Why You Should care about Native American Land Rights

I am not a Native American, my roots were transplanted here from Africa, but both of us have been thrown into the fire of American oppression. My own oppression has been built into and onto their system of oppression due to the functioning of America as a settler colony. Land stolen without the trading of deeds, through conquest and war, all in the name of a manifest destiny, relegating the descendants of those who taught their grandfathers and great grandfathers how to survive the coldest and harshest winters to mere corners of the land they once roamed. In addition, the same land which was bought and paid for with the blood of 100 million Natives was used to forcibly contain Africans on when the White settler colonialists discovered that the Native Americans could not withstand the long hours in the sun and the harsh labor. Into America and out of Africa they brought human chattel to work this land they did not justifiably obtain, but kept with force while subjugating its former inhabitants to slave quarter accommodations. This is the American legacy I’m certain that they gloss over in textbooks or offhandedly refer to it as the “Trail of Tears” without even so much as an acknowledgement of the brutality involved in the massacre of humans for land rights; a land grab which the American government had no actual basis for other than that these indigenous people were in the way of their assumed destiny.

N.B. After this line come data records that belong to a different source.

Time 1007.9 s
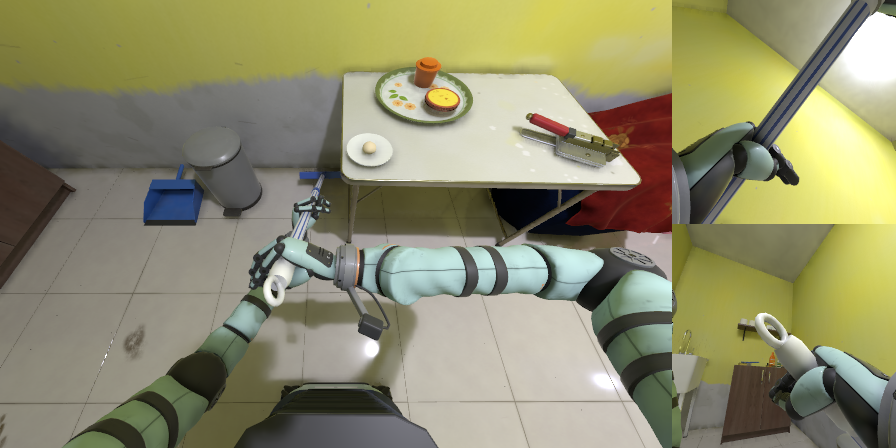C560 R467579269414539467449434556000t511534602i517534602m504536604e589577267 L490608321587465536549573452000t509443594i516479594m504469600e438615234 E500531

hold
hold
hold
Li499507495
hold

That was the distant past injustice, today the injustice is that there are many Native American tribes who are not officially recognized and who have unjustly had their most sacred lands stolen from them by the United States government, as if it has not already taken more than enough from the Native population. There are legal disputes in several states brought by the Native tribes, some involve the poisoning of their water supplies by corporations, some involve corruption charges of local tribe governors which can be seen as an offshoot of the poverty in many Native communities, some involve the theft of land which Natives consider sacred and it is here where I wish to pause. America’s government has already stolen land, killed people, and essentially created humane concentration camps for Native Americans, but somehow these injustices are not enough. American politicians want to perpetuate the most heinous slap in the face that they can of these communities, to essentially tell them that their sacred lands are not as important as the National Parks are to the American government. Remember that standoff in Oregon? That land is Native land and it doesn’t even belong to the Bundy bunch that attempted to take over a federal building. That land doesn’t even belong to the federal government. That is Native land which has become a staging ground for White Libertarians, who in a rather ironic twist would not be able to make these claims of government oppression were both they and the government who they fight with not directly responsible for the oppression of the Native Americans.

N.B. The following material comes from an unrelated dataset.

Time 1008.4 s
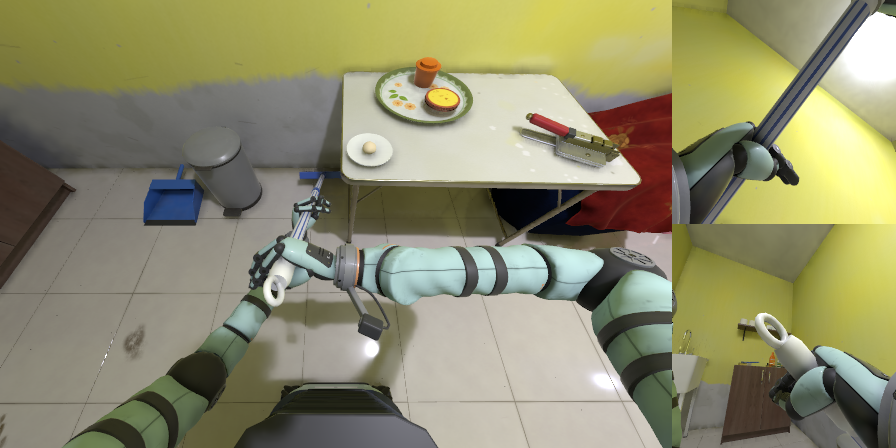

Now, as oppressed people in America, we understand the police brutality and the over policing and the increasing militarization of these forces that Native Americans face. We share that common oppression. What is less clear to us is the way in which we indirectly have profited from the way that America has operated its settler colonialism. We have access to land, land that was not ours and truthfully is still not ours. We are occupying Native land which was stolen. In truth, we are no better than the American government who stole this land from Natives in the first place. It’s a complicated truth, it’s a messy truth, but it is nonetheless the truth. However, if we are to create a lasting change that will address the massive injustices of both the past and present America then we must understand that a demand for true and real reparations must be paid to both African Americans and Native Americans. Land, political power, autonomy, income levels, ending systemic and structural racism and the occupation and sale of tribal/Native/sacred lands must end. These are not radical demands or demands which shouldn’t be considered seriously when America in general has vastly profited from the enacting of all of these evils over generations while robbing us of both resources and opportunity. There is a debt to be paid, and if America is really seriously interested in ensuring that all of its citizens receive justice, then it must start by restoring equity to those who were most deprived of it during its history. If America is not interested in justice, then it deserves destruction, because you cannot have a country that wants to police the world, but cannot even be trusted to police and rectify its own bloody history.